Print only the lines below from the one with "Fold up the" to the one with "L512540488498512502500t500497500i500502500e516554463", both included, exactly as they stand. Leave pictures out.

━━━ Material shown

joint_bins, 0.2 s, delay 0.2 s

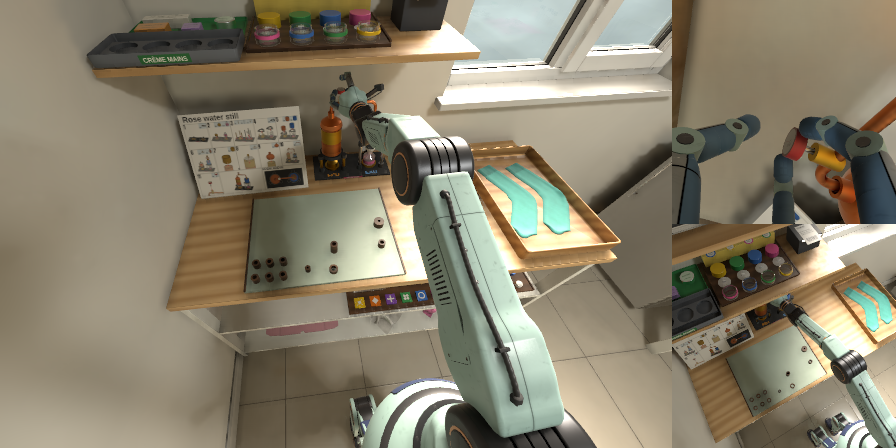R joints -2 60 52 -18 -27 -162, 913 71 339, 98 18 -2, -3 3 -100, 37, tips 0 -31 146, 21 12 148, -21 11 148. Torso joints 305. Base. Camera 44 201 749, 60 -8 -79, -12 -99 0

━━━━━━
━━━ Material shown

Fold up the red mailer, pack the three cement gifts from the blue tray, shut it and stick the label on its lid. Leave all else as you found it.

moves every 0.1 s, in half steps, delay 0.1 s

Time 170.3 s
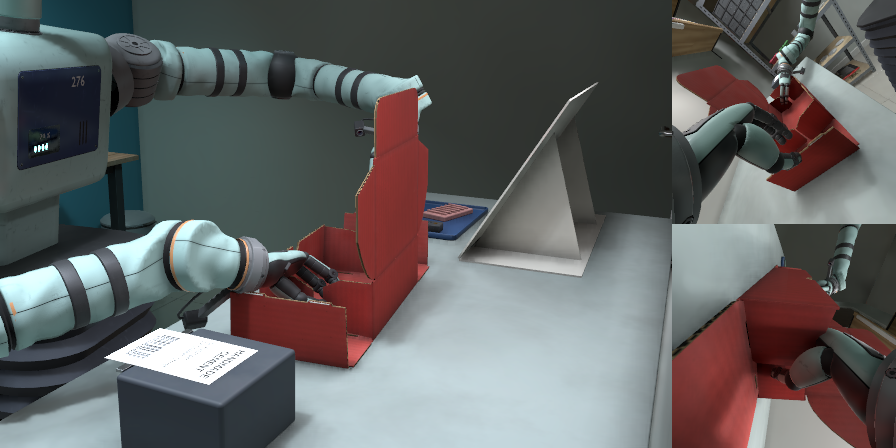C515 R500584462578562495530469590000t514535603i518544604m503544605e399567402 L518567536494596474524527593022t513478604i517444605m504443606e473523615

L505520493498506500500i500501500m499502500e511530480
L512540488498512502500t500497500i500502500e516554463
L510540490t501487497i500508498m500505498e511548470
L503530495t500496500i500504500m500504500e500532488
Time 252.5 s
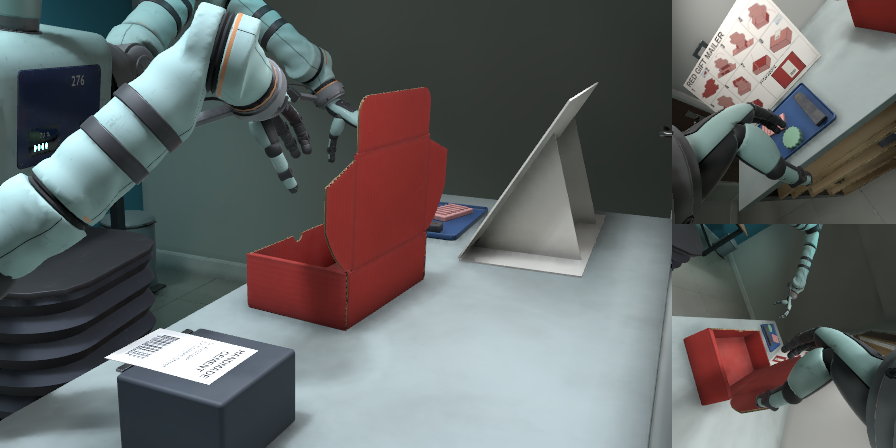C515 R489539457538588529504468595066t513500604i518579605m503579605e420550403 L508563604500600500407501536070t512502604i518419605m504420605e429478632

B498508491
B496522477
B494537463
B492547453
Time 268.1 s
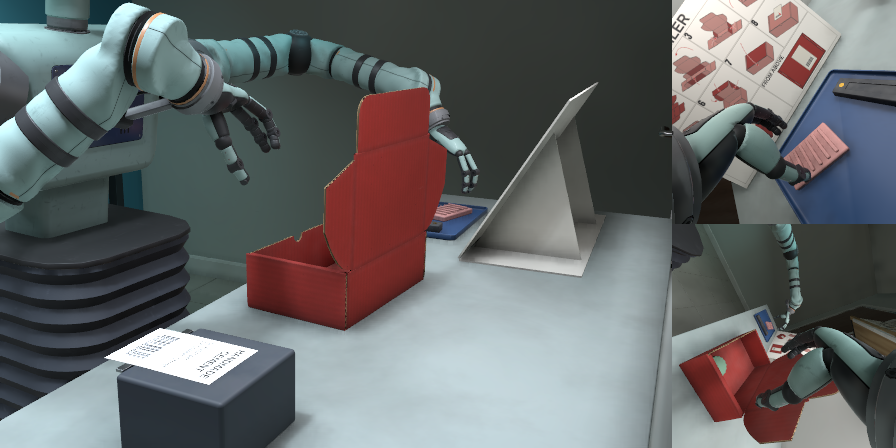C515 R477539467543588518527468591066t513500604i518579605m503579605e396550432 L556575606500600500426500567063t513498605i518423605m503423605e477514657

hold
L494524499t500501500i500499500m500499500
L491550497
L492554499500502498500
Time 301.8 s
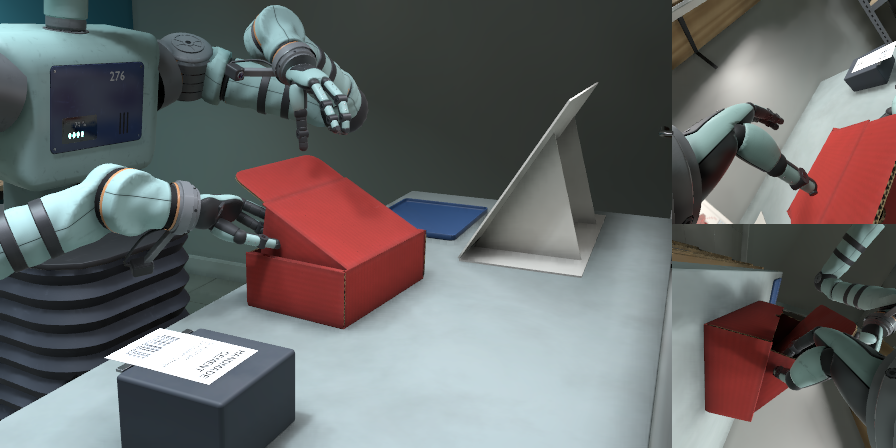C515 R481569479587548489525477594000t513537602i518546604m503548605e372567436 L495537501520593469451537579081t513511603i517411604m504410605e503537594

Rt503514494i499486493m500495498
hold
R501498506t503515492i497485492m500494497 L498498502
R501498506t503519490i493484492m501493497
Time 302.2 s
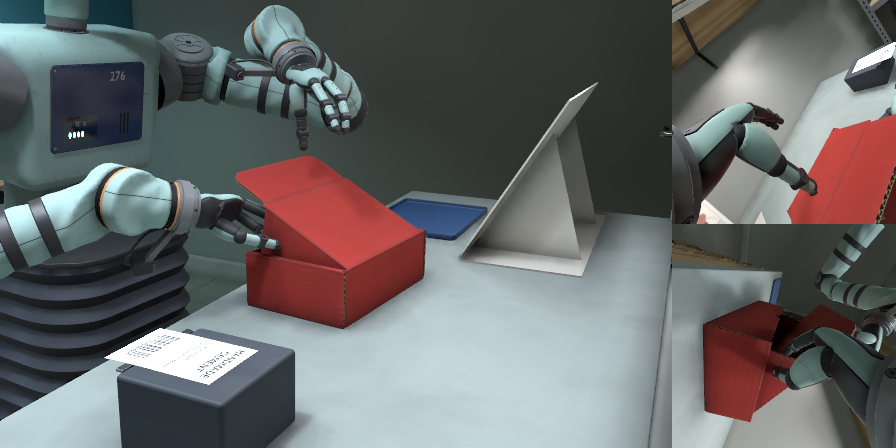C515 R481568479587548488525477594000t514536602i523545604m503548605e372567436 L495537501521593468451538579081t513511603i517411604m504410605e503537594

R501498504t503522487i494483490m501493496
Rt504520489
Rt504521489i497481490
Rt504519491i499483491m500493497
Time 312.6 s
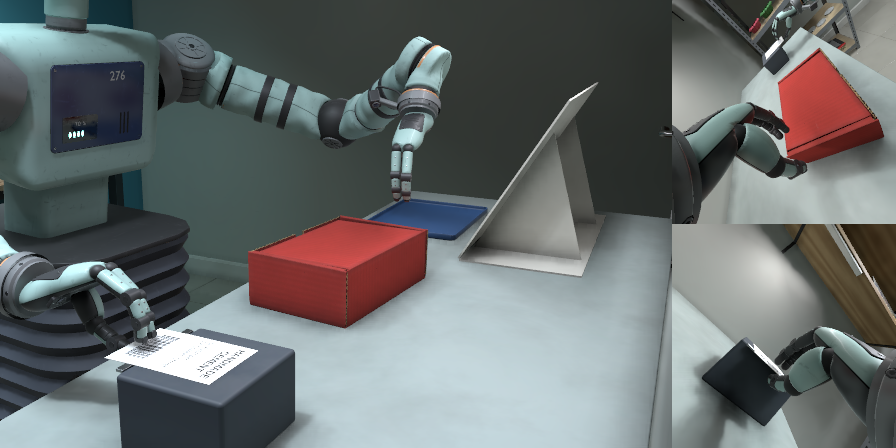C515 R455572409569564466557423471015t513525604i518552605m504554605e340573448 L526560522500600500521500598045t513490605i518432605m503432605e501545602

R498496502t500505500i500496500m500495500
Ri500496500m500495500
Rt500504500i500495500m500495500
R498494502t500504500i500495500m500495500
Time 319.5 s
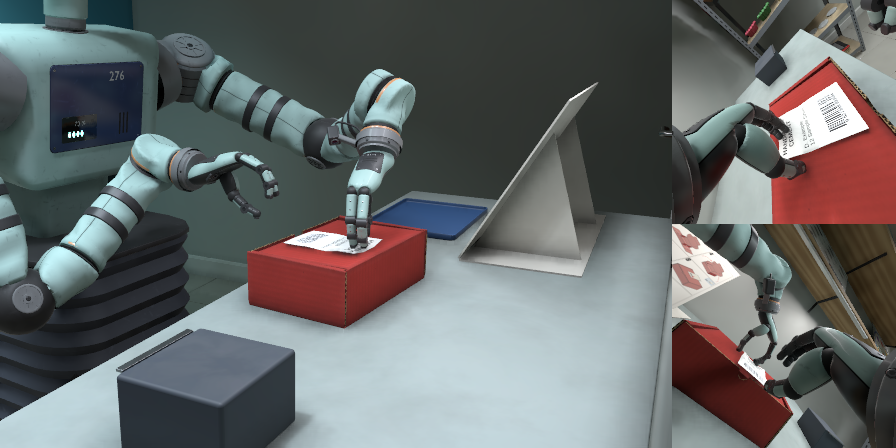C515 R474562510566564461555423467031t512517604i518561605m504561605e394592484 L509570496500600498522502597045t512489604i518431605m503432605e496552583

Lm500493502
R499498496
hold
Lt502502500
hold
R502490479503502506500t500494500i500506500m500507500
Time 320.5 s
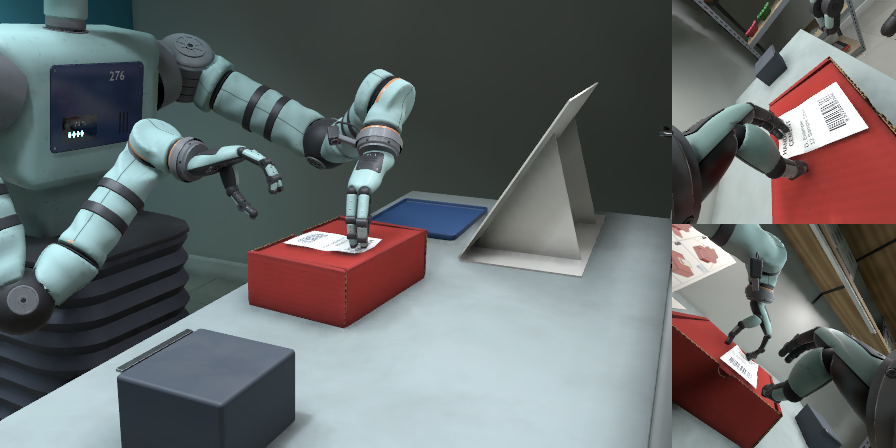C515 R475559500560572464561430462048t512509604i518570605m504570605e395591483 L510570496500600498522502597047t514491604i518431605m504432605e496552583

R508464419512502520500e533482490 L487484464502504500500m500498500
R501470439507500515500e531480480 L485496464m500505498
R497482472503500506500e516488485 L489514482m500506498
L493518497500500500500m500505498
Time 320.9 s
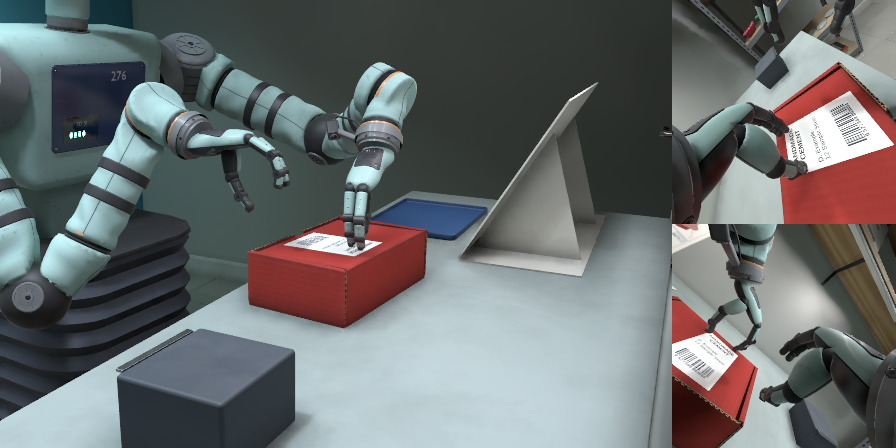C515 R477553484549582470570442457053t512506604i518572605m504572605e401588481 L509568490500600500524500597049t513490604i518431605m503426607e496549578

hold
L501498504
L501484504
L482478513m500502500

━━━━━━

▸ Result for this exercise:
Fold up the red mailer, pack the three cement gifts from the blue tray, shut it and stick the label on its lid. Leave all else as you found it.

moves every 0.1 s, in half steps, delay 0.1 s

Time 170.3 s
C515 R500584462578562495530469590000t514535603i518544604m503544605e399567402 L518567536494596474524527593022t513478604i517444605m504443606e473523615

L505520493498506500500i500501500m499502500e511530480
L512540488498512502500t500497500i500502500e516554463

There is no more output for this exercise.